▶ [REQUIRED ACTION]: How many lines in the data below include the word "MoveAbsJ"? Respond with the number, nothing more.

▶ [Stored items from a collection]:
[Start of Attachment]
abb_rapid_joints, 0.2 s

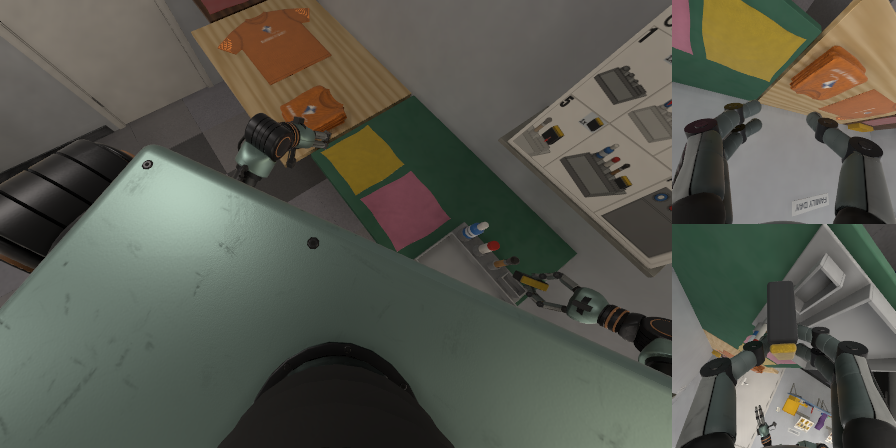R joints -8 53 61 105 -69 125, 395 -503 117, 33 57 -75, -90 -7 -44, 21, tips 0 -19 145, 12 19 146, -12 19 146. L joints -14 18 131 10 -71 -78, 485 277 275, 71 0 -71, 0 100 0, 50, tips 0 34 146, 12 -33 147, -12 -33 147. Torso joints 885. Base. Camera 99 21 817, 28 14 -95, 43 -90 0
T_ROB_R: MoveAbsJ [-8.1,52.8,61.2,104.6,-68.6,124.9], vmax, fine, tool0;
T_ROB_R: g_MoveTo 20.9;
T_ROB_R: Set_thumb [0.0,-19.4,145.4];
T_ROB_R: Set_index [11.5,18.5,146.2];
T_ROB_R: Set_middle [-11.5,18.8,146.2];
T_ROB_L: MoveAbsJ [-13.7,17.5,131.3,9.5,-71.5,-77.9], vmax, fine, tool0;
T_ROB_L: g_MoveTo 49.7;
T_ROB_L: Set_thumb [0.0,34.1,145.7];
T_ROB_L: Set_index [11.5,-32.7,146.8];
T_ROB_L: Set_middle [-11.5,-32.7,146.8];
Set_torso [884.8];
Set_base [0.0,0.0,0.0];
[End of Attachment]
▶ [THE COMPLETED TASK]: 2